見知らぬ女性に言い寄られているスモーカーさんの姿を。



 この衝撃的な現状を再確認しておこう。

 それはある日――いや、ここはあえて3月14日と明言しておく――の夕方のこと。彼は壁に背を預け、まばらな通行人を避けて道端に立っていた。陽を受けた半身に落ちる影が、石畳の上で細長く伸びている。黙々と煙を吹かせる黄昏れた横顔は、見ようによってはハードボイルドでイカした相貌だ。沈んでゆく夕焼け、シルエットの街並み、何かを待っている謎めいた男……恋に落ちるには悪くないシチュエーションである。まあもちろん、その男とは仕事終わりのスモーカーさんであるし、待たせているのも例によってこのわたしであるのだが。
 それはさておき彼の正面に立つのは、期待するような可愛らしい上目遣いで彼を見つめるひとりの女性だ。高い位置に結い上げたぴょこぴょこ揺れる髪の毛、ふんわり広がったスカート、庇護欲を誘うきゅるんとした仕草。絶妙なあざとさで、ついついとスモーカーさんの服の裾を引いている。

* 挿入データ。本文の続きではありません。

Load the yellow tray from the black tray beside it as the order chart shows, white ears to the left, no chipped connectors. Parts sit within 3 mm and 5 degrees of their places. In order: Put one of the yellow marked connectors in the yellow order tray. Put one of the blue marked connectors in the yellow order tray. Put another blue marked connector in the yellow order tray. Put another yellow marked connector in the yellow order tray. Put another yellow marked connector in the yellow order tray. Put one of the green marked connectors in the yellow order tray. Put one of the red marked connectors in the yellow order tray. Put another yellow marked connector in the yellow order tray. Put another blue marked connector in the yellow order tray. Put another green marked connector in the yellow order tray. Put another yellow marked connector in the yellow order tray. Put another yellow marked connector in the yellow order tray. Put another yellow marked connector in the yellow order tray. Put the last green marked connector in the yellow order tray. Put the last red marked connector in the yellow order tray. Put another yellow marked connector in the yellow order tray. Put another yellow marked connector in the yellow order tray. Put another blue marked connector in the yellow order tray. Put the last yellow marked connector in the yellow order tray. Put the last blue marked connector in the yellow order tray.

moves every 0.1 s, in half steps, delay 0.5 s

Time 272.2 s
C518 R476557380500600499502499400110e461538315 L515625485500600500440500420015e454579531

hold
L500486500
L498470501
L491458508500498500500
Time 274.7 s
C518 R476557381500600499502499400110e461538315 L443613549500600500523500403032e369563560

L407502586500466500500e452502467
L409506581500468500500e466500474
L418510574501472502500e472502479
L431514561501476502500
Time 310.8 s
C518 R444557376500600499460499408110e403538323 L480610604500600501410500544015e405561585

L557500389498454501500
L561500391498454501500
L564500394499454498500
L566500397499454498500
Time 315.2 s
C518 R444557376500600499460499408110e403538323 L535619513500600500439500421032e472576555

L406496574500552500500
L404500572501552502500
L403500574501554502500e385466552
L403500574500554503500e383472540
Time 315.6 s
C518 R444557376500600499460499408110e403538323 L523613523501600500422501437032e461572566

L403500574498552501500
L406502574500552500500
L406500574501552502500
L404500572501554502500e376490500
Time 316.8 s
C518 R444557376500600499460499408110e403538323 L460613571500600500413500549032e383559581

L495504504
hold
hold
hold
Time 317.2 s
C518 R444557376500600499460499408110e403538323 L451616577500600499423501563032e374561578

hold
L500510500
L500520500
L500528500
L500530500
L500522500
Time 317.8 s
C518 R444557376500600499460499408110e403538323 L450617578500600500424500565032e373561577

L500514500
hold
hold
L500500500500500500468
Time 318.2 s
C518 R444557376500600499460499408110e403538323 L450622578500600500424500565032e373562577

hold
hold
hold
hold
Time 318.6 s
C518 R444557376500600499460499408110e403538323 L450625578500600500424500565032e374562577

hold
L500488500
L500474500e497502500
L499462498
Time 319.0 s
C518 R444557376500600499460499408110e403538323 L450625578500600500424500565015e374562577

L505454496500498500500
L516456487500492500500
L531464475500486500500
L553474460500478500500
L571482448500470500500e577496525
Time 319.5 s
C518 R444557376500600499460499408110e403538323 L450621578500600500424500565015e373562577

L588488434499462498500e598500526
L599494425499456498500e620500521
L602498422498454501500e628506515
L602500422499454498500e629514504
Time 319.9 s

 なななんとスモーカーさんがアタックされているのだ。女の子に、あのスモーカーさんが、だ。ちょっとした買い物を終えて戻ってくるなり千載一遇のこんな場面に出くわしてしまえばお邪魔するのも憚られるというもの。出るに出られず建物の影に隠れて見守ることにしたわたしである。そこの屋台で肉まんを売っているおじさんが変な目で見てくるが、この大事件を前にしては些細なことなのだ。モーマンタイだ。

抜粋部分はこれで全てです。